Last week, the world shook twice. The first shock hit Haiti, when a 7.2 magnitude earthquake erupted beneath the island’s southern peninsula. Homes, churches, and hotels crumbled in the cities of Les Cayes and Jérémie and in nearby villages. More than 2,189 people have perished; that toll is expected to rise.

The next disaster struck a few hours later and eight thousand miles away. After 20 years of war, the Taliban entered Kabul, as the U.S.-backed government and the Afghans who depended on it for protection fled for their lives. Video captured civilians clinging to the side of a U.S. Air Force transport plane, preferring to risk falling to their death rather than face the horrors that awaited them.

At first blush, these situations could not have seemed more different to Americans, watching events unfold on our devices from far away. But there is a deep and indelible connection between the two crises: an American one. Both Haiti and Afghanistan owe their sorry conditions to decades of direct U.S. control. Looking closely at the links between the two is essential for understanding how to respond to each in ways that help, rather than do more harm.

The longest continuous U.S. military occupation, until the record was surpassed in Afghanistan last year, had been in Haiti, which unlike other places the U.S. invaded and held for longer, was never formally colonized. (The start and end dates of the U.S. occupation of Nicaragua were technically further apart—beginning in 1912 and ending in 1933—but the force was reduced to just a hundred Marines in the capital for much of that time.)
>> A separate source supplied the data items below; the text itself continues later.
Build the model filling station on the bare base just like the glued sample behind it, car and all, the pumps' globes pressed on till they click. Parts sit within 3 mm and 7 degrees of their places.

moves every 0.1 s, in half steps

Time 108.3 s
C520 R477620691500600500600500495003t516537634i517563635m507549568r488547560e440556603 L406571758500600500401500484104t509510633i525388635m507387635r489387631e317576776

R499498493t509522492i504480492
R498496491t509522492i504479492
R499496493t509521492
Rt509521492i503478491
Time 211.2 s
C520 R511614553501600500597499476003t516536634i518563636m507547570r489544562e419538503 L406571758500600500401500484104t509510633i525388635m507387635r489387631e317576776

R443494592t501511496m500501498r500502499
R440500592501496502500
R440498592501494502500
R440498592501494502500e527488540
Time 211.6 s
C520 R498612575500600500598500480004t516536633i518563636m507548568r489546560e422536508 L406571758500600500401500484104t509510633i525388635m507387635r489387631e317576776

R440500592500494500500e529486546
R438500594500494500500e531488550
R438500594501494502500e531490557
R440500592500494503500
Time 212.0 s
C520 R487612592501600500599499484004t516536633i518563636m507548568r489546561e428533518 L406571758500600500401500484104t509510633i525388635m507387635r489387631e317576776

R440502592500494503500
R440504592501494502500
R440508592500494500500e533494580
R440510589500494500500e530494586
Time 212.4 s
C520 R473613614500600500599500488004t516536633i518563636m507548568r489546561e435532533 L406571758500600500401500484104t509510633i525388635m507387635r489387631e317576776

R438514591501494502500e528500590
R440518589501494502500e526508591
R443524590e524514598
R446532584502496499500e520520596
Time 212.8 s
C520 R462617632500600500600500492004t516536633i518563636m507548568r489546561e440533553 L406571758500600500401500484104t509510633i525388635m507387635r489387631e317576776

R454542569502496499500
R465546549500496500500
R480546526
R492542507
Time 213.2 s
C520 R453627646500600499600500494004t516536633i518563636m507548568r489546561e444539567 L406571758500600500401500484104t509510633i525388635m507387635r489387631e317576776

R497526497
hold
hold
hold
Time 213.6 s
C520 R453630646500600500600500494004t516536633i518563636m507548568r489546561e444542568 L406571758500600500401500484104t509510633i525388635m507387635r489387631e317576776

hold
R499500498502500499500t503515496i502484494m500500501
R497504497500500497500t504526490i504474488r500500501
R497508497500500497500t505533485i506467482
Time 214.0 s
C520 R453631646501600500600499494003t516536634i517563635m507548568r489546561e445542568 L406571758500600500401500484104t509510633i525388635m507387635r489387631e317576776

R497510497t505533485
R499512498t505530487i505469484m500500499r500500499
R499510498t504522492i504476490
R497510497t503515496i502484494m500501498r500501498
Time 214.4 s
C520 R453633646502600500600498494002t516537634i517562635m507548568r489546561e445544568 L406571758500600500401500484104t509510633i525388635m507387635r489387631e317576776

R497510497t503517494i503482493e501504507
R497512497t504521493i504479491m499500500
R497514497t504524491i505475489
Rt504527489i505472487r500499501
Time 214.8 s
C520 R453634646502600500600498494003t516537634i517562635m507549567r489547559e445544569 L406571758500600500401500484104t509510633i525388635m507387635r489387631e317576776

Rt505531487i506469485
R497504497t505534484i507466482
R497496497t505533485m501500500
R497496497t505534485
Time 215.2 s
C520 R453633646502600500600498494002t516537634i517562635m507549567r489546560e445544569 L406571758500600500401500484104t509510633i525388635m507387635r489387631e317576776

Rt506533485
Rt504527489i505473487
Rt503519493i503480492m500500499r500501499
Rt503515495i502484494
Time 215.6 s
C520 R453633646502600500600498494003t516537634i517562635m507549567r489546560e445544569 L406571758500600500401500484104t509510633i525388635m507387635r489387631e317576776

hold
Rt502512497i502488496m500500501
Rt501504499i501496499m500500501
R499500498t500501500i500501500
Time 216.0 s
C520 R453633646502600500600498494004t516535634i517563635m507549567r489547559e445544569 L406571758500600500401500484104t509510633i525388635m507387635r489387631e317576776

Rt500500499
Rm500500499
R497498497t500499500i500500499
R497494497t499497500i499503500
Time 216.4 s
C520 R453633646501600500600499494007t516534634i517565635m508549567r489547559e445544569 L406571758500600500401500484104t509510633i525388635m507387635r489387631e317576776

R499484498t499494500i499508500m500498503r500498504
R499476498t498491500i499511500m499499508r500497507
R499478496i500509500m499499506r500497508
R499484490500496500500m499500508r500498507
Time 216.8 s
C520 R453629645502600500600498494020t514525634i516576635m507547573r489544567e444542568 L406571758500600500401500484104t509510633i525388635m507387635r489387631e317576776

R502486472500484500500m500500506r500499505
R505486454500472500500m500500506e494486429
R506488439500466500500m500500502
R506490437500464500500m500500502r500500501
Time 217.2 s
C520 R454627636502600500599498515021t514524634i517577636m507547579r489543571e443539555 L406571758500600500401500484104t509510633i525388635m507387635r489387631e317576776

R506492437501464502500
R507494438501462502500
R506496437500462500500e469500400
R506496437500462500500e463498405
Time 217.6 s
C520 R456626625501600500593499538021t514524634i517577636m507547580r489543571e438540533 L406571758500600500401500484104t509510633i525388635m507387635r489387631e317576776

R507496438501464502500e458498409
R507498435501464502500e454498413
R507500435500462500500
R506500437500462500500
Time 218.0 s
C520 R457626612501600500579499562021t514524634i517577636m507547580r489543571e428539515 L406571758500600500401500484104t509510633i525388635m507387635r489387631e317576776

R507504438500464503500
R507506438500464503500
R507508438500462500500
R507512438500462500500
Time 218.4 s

Marines invaded the Black Republic in 1915, on the pretext of restoring order after a presidential assassination. The occupation, as the Wilson administration officially called it, would last 19 years. Its real goals were openly talked about in Washington: keeping out European influence, securing the route to the just-opened Panama Canal, and ensuring payments to U.S. creditors—especially the National City Bank of New York (now Citibank). At the same time, the Americans promised humanitarian dividends for the Haitian people: new roads and schools, public health, improved agriculture, and democratic development. Those same promises were dusted off 86 years later when George W. Bush justified the invasion of Afghanistan.